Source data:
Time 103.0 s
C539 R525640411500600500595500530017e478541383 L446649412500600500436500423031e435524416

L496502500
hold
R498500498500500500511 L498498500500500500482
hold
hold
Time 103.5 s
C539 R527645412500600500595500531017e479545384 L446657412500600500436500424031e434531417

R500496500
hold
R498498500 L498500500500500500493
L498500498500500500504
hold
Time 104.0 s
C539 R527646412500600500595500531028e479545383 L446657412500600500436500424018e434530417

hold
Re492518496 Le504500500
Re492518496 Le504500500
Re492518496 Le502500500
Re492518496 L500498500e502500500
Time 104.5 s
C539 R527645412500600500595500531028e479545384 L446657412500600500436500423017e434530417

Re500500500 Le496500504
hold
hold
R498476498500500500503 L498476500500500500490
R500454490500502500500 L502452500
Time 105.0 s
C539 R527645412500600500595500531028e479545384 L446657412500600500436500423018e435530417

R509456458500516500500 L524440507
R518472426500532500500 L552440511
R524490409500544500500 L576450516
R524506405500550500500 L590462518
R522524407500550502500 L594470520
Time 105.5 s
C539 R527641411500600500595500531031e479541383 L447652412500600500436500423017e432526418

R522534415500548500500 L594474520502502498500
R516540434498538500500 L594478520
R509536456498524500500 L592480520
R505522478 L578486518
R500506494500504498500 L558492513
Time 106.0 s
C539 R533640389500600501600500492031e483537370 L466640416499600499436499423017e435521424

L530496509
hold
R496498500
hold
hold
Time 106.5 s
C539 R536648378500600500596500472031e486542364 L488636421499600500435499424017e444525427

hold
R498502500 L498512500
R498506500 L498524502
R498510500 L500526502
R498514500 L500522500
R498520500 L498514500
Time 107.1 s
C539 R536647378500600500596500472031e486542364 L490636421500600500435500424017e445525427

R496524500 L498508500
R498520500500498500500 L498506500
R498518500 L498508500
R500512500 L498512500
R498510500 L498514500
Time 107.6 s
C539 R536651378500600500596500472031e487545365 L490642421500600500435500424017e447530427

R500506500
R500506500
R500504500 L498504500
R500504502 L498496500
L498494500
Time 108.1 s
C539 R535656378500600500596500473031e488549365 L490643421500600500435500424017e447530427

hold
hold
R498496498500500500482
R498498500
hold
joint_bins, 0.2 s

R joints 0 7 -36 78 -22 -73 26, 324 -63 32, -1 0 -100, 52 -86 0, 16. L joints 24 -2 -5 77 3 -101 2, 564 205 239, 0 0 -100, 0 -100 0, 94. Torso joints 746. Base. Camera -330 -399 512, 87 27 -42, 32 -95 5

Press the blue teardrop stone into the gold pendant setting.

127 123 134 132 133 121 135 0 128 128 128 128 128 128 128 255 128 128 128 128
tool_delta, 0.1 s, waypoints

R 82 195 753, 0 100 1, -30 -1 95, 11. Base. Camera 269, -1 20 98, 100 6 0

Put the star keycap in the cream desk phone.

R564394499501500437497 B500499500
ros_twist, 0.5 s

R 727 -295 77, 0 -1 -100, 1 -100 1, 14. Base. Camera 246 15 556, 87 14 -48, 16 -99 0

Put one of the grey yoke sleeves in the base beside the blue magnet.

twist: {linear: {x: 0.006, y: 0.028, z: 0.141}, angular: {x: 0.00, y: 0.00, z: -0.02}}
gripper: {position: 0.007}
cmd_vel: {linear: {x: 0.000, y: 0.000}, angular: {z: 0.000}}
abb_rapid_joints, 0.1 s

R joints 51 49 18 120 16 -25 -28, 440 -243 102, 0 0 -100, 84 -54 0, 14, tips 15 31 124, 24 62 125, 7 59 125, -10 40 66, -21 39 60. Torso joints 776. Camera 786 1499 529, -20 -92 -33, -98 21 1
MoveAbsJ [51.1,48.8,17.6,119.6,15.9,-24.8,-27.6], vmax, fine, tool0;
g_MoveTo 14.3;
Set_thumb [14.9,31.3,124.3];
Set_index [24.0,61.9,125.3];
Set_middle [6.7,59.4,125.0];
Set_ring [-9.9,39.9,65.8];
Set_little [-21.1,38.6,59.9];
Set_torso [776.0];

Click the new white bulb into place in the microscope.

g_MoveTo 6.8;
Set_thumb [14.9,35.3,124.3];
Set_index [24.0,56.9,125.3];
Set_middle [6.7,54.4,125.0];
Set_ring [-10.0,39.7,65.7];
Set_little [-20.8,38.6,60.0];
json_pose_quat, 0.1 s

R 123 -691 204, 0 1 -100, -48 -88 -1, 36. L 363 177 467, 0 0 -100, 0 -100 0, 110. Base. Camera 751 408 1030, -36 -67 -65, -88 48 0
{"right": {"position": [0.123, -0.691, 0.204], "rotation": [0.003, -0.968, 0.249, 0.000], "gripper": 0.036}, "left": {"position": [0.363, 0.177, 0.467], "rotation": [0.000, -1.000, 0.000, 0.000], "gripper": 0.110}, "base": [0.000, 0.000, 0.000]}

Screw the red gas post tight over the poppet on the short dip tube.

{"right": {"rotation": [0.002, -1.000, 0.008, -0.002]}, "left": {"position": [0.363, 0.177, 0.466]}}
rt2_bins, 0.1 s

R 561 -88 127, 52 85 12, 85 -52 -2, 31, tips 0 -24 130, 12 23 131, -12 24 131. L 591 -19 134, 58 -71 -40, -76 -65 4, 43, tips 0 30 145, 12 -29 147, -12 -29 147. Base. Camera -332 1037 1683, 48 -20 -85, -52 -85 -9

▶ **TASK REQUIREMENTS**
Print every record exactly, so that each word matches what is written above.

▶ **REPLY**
Time 103.0 s
C539 R525640411500600500595500530017e478541383 L446649412500600500436500423031e435524416

L496502500
hold
R498500498500500500511 L498498500500500500482
hold
hold
Time 103.5 s
C539 R527645412500600500595500531017e479545384 L446657412500600500436500424031e434531417

R500496500
hold
R498498500 L498500500500500500493
L498500498500500500504
hold
Time 104.0 s
C539 R527646412500600500595500531028e479545383 L446657412500600500436500424018e434530417

hold
Re492518496 Le504500500
Re492518496 Le504500500
Re492518496 Le502500500
Re492518496 L500498500e502500500
Time 104.5 s
C539 R527645412500600500595500531028e479545384 L446657412500600500436500423017e434530417

Re500500500 Le496500504
hold
hold
R498476498500500500503 L498476500500500500490
R500454490500502500500 L502452500
Time 105.0 s
C539 R527645412500600500595500531028e479545384 L446657412500600500436500423018e435530417

R509456458500516500500 L524440507
R518472426500532500500 L552440511
R524490409500544500500 L576450516
R524506405500550500500 L590462518
R522524407500550502500 L594470520
Time 105.5 s
C539 R527641411500600500595500531031e479541383 L447652412500600500436500423017e432526418

R522534415500548500500 L594474520502502498500
R516540434498538500500 L594478520
R509536456498524500500 L592480520
R505522478 L578486518
R500506494500504498500 L558492513
Time 106.0 s
C539 R533640389500600501600500492031e483537370 L466640416499600499436499423017e435521424

L530496509
hold
R496498500
hold
hold
Time 106.5 s
C539 R536648378500600500596500472031e486542364 L488636421499600500435499424017e444525427

hold
R498502500 L498512500
R498506500 L498524502
R498510500 L500526502
R498514500 L500522500
R498520500 L498514500
Time 107.1 s
C539 R536647378500600500596500472031e486542364 L490636421500600500435500424017e445525427

R496524500 L498508500
R498520500500498500500 L498506500
R498518500 L498508500
R500512500 L498512500
R498510500 L498514500
Time 107.6 s
C539 R536651378500600500596500472031e487545365 L490642421500600500435500424017e447530427

R500506500
R500506500
R500504500 L498504500
R500504502 L498496500
L498494500
Time 108.1 s
C539 R535656378500600500596500473031e488549365 L490643421500600500435500424017e447530427

hold
hold
R498496498500500500482
R498498500
hold
joint_bins, 0.2 s

R joints 0 7 -36 78 -22 -73 26, 324 -63 32, -1 0 -100, 52 -86 0, 16. L joints 24 -2 -5 77 3 -101 2, 564 205 239, 0 0 -100, 0 -100 0, 94. Torso joints 746. Base. Camera -330 -399 512, 87 27 -42, 32 -95 5

Press the blue teardrop stone into the gold pendant setting.

127 123 134 132 133 121 135 0 128 128 128 128 128 128 128 255 128 128 128 128
tool_delta, 0.1 s, waypoints

R 82 195 753, 0 100 1, -30 -1 95, 11. Base. Camera 269, -1 20 98, 100 6 0

Put the star keycap in the cream desk phone.

R564394499501500437497 B500499500
ros_twist, 0.5 s

R 727 -295 77, 0 -1 -100, 1 -100 1, 14. Base. Camera 246 15 556, 87 14 -48, 16 -99 0

Put one of the grey yoke sleeves in the base beside the blue magnet.

twist: {linear: {x: 0.006, y: 0.028, z: 0.141}, angular: {x: 0.00, y: 0.00, z: -0.02}}
gripper: {position: 0.007}
cmd_vel: {linear: {x: 0.000, y: 0.000}, angular: {z: 0.000}}
abb_rapid_joints, 0.1 s

R joints 51 49 18 120 16 -25 -28, 440 -243 102, 0 0 -100, 84 -54 0, 14, tips 15 31 124, 24 62 125, 7 59 125, -10 40 66, -21 39 60. Torso joints 776. Camera 786 1499 529, -20 -92 -33, -98 21 1
MoveAbsJ [51.1,48.8,17.6,119.6,15.9,-24.8,-27.6], vmax, fine, tool0;
g_MoveTo 14.3;
Set_thumb [14.9,31.3,124.3];
Set_index [24.0,61.9,125.3];
Set_middle [6.7,59.4,125.0];
Set_ring [-9.9,39.9,65.8];
Set_little [-21.1,38.6,59.9];
Set_torso [776.0];

Click the new white bulb into place in the microscope.

g_MoveTo 6.8;
Set_thumb [14.9,35.3,124.3];
Set_index [24.0,56.9,125.3];
Set_middle [6.7,54.4,125.0];
Set_ring [-10.0,39.7,65.7];
Set_little [-20.8,38.6,60.0];
json_pose_quat, 0.1 s

R 123 -691 204, 0 1 -100, -48 -88 -1, 36. L 363 177 467, 0 0 -100, 0 -100 0, 110. Base. Camera 751 408 1030, -36 -67 -65, -88 48 0
{"right": {"position": [0.123, -0.691, 0.204], "rotation": [0.003, -0.968, 0.249, 0.000], "gripper": 0.036}, "left": {"position": [0.363, 0.177, 0.467], "rotation": [0.000, -1.000, 0.000, 0.000], "gripper": 0.110}, "base": [0.000, 0.000, 0.000]}

Screw the red gas post tight over the poppet on the short dip tube.

{"right": {"rotation": [0.002, -1.000, 0.008, -0.002]}, "left": {"position": [0.363, 0.177, 0.466]}}
rt2_bins, 0.1 s

R 561 -88 127, 52 85 12, 85 -52 -2, 31, tips 0 -24 130, 12 23 131, -12 24 131. L 591 -19 134, 58 -71 -40, -76 -65 4, 43, tips 0 30 145, 12 -29 147, -12 -29 147. Base. Camera -332 1037 1683, 48 -20 -85, -52 -85 -9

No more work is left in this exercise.